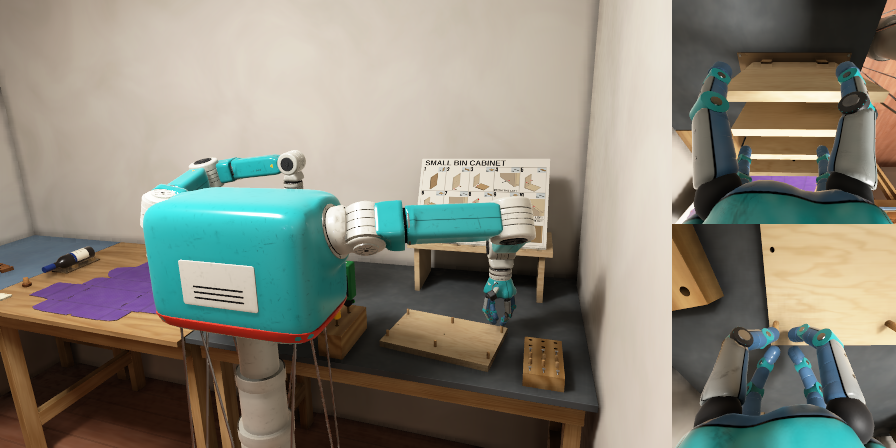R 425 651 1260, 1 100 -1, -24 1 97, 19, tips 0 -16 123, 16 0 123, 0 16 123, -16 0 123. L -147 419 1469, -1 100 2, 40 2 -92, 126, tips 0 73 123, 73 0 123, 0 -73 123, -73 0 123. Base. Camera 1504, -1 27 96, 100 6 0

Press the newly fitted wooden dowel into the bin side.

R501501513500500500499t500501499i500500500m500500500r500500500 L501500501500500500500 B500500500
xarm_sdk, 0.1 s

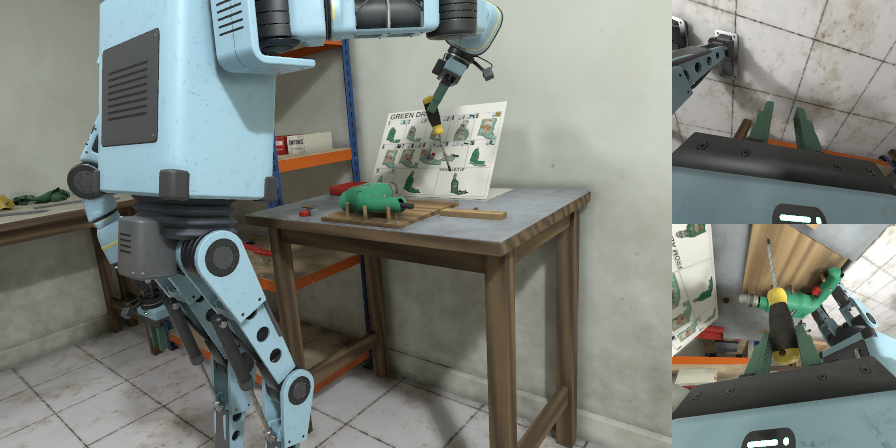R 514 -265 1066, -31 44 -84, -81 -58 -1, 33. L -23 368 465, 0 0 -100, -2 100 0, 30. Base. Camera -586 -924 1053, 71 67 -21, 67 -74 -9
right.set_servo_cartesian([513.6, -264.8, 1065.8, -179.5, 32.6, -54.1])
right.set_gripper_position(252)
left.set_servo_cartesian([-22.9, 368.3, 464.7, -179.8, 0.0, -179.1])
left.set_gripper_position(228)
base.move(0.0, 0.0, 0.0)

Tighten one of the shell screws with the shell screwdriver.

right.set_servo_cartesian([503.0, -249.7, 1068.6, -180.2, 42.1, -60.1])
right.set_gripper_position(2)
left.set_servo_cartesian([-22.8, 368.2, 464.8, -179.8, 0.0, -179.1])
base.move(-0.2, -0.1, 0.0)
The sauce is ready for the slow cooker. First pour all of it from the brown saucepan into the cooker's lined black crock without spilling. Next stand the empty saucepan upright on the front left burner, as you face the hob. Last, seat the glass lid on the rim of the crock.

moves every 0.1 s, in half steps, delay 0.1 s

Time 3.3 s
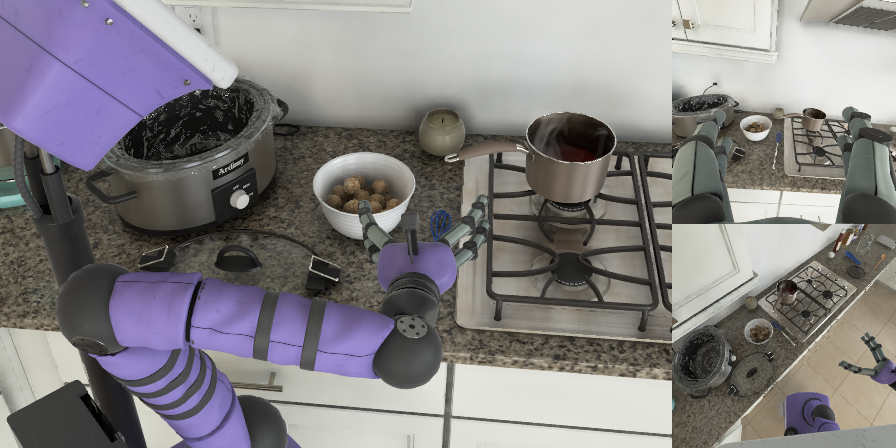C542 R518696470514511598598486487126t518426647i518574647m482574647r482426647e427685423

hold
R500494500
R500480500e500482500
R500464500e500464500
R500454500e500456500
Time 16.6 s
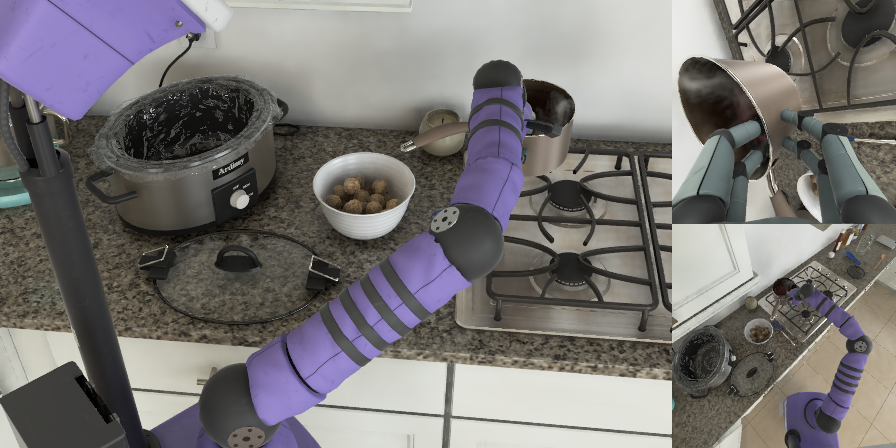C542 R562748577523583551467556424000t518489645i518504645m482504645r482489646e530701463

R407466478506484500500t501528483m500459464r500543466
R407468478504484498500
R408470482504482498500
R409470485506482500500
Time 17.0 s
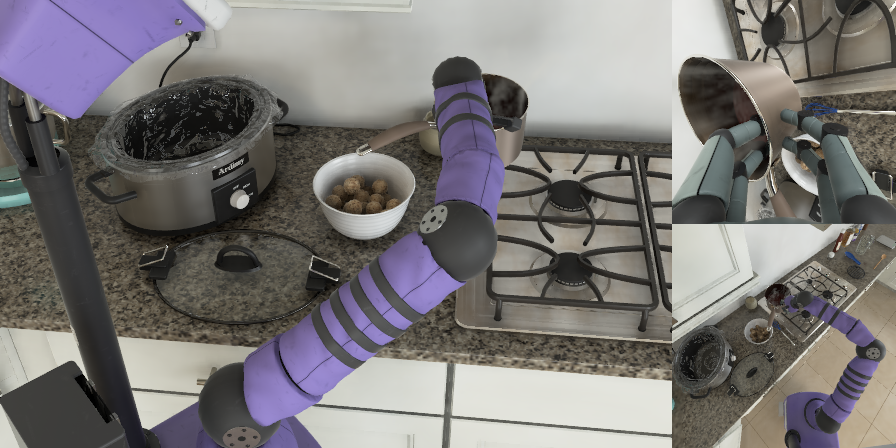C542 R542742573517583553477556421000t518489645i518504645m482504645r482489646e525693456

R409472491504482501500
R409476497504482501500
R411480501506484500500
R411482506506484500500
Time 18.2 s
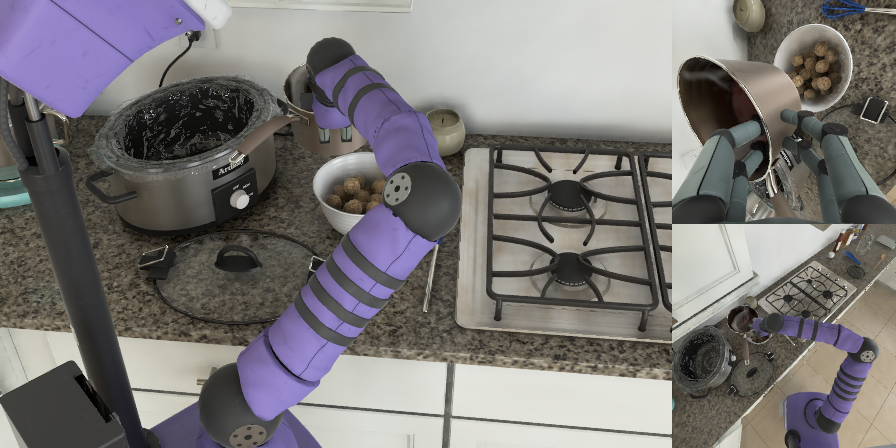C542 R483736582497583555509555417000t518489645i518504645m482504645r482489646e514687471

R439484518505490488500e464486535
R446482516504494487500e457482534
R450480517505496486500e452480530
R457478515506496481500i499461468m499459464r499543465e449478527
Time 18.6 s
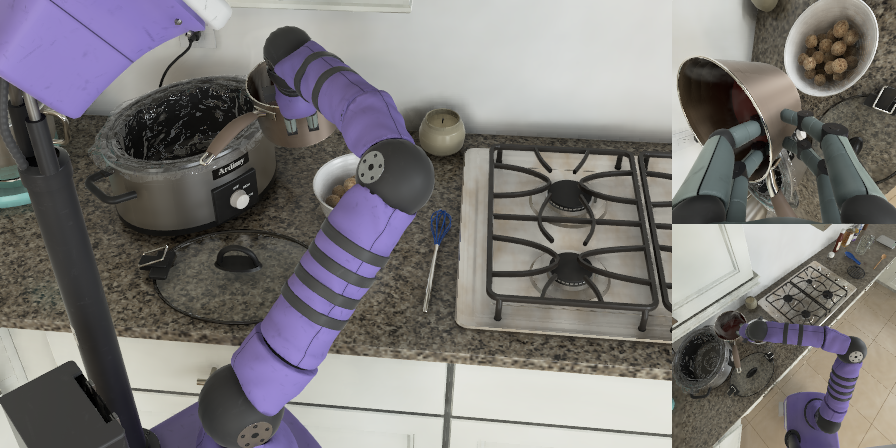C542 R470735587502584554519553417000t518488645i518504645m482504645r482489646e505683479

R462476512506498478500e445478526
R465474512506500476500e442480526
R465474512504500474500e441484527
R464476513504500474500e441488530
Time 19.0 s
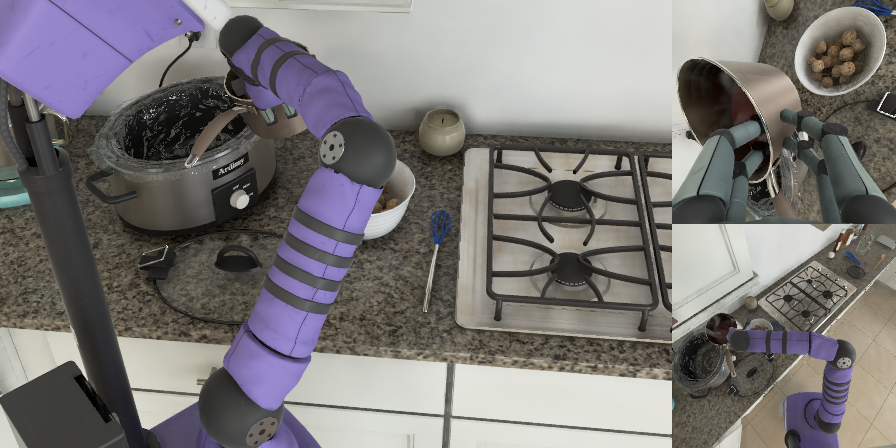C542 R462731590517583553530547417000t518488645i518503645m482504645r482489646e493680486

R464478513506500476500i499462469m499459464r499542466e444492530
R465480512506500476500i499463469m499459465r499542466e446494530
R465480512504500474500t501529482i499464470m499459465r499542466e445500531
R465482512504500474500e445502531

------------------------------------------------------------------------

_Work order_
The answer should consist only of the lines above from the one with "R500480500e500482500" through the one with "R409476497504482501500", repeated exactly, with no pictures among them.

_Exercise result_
R500480500e500482500
R500464500e500464500
R500454500e500456500
Time 16.6 s
C542 R562748577523583551467556424000t518489645i518504645m482504645r482489646e530701463

R407466478506484500500t501528483m500459464r500543466
R407468478504484498500
R408470482504482498500
R409470485506482500500
Time 17.0 s
C542 R542742573517583553477556421000t518489645i518504645m482504645r482489646e525693456

R409472491504482501500
R409476497504482501500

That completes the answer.